This project aims to analyse global trades by commodities and countries. The dataset for this project can be found here: Global Commodity Trade Statistics
- Download the dataset from kaggle and save it in 'data' as 'commodity_trade_statistics_data.csv'.
- Install the python libraries in the requirements.txt.
I used Flask, Dash and Plotly to visualize the data. The project is composed of three pages. Being that, the main page is rendered by Flask and the other two by Dash, having the Plotly graphs inside.
From this page we have access to two other pages, one having data visualization regarding the commmodities, and another one, concerning the countries.
In this page, we have two plots and one table. In the bottom, there are two buttons that allow to swith page.

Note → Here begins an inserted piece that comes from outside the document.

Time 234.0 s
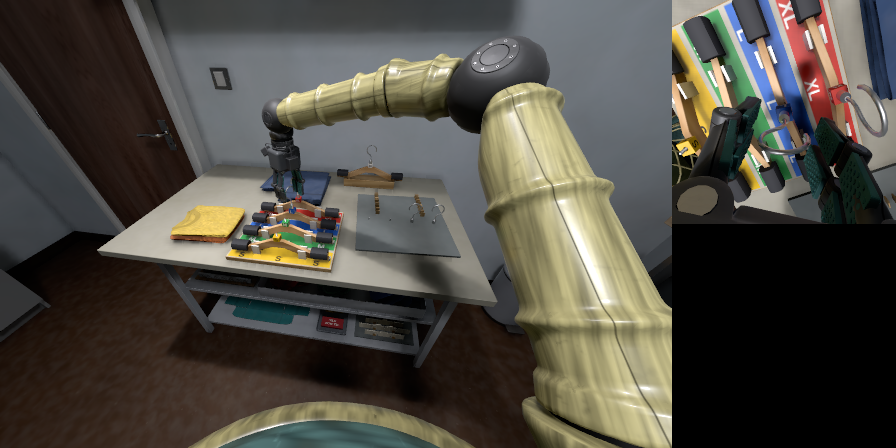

The bar plot shows the total trades in USD per category of commodity along the years. It takes two inputs, the years' range and the flow (import, export, etc...). For the first input, I used a slider, to get the range, and for the flows I used a dropdown menu. Just next to the bar plot, we can see a table that was built using bootstrap components (dash_bootstrap_components).
The line plot shows the total trades in USD per year, and displays different traces for each category. This plot allows to see the evolution of the trades along the years. It only takes the flow as the input, which is rendered using a dropdown menu.
In this page, we have a pie plot and a scatter plot (aka bubble plot).
The pie plot shows the trades per category (commodities) by country . It allows to choose from the 50 countries that have the most trades. These countries are displayed in a dropdown menu. The other input (flow), is represented using a checklist. Finally it takes also the year range as input (displayed using a slider), in total it accepts 3 inputs.
This scatter plot can be a little confusing. It displays the trades per European Countries, and the size of the markers represent the weight (in Kg) of the produts from the category. It takes the year and the flow as input. The first using a dropdown menu, and the second the checklist.
The dataset is huge, therefore the options for data visualization are numerous. For example, it gets difficult to display all the commodities, either as input or output. So I decided to work with categories instead. But, it would be interesting to tackle more precise information, for example by taking certain commodities or countries. This could allow to implement other types of plots, such as cloropleth graphs. It also lacks of more statistical information, a boxplot or a heatmap could be interesting options to add in the future.